細胞を24時間ごとに画像化して成長を追跡し、2~3日ごとに成長培地を静かに更新します。免疫染色用のオルガノイドを固定するために、適当な実験時に、各スライドから培地を慎重に吸引し、各スライドを画像化し、各ウェルあたり200マイクロリットルのDPBSで十分にリンスする。オルガノイドを4度のパラホルムアルデヒド200マイクロリットルを室温で10分間固定してから、室温で30分間、DPBSあたり200マイクロリットルの0.2%グリシンでオルガノイドを治療します。

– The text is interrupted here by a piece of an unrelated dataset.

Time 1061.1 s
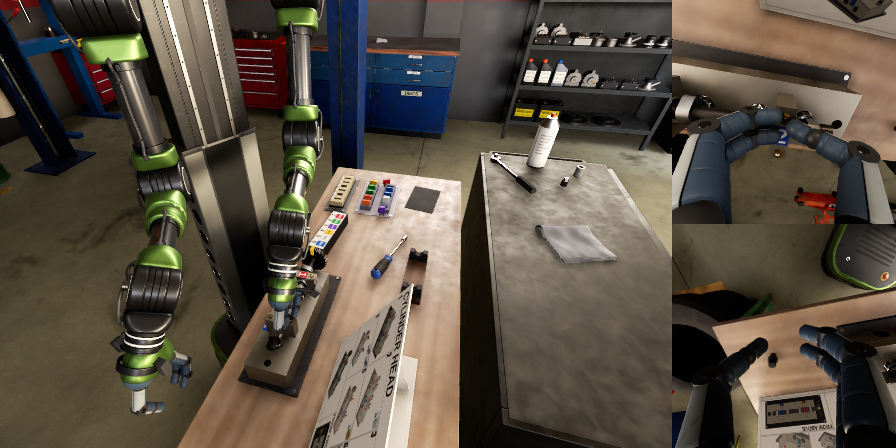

インキュベーションの終了時に、DPBSで0.25%トリトンX-100でオルガノイドを室温で10分間透過させ、続いて5%ロバ血清またはDPBS中の二次抗体の種と一致する適切な血清による非特異的結合の遮断を揺らしながら1時間行う。次に、DPBSで1%ロバ血清に関心のある適切な一次抗体の125〜200マイクロリットルをロッキングで摂氏4度で一晩で標識します。翌朝、200マイクロリットルのDPBSとトリトンX-100でそれぞれ2回洗浄し、オルガノイドに適切な蛍光コンジュゲート二次抗体を室温で45分間標識し、光から保護されたロッキングを使用します。
次に、新鮮なDPBSとトリトンX-100を使用してそれぞれを2回洗浄し、標準的なプロトコルに従って蛍光顕微鏡でオルガノイドを画像化します。24時間のインキュベーションの後、精製された上皮断片は、ミオエピテリアル細胞の外層を有する平らなパンケーキ様構造を形成する培養皿の底に付着し、ルミナル上皮細胞の内層を囲む。トリプシン治療は、ミオエピテリアル細胞を最初に剥離し、残りの立方体の明るい上皮細胞のコアを囲む明るい丸みを帯びた細胞として現れる細胞を差し出す。
2つの細胞区画の全体の純度は、ケラチン-14および2つの集団内のEカドヘリン発現によって評価される約90%である。10%細胞外マトリックスで10日間培養した後、50%細胞外マトリックス塩基上で実証されたように、筋上皮細胞オルガノイドは、よく発達した内腔を有する大きな分岐構造を形成した。5日目の分化は、アルボロ産生培地に添加して、より大きく、より分岐した乳含有オルガノイドの形成を誘導する。
上皮を採取する際には、ストロマ質の汚染物質がないことを確認するために、慎重にストレーナーを洗浄することを忘れないでください。遺伝子発現の変化を問い合わせるために、研究者は回収溶液を使用して細胞外マトリックスからRNAを放出することによって、オルガノイドからRNAを収集することができます。パラホルムアルデヒドは危険であると考えられ、研究者は個人的な保護具を使用し、この試薬を使用する際にヒュームフードの内部で作業する必要があります。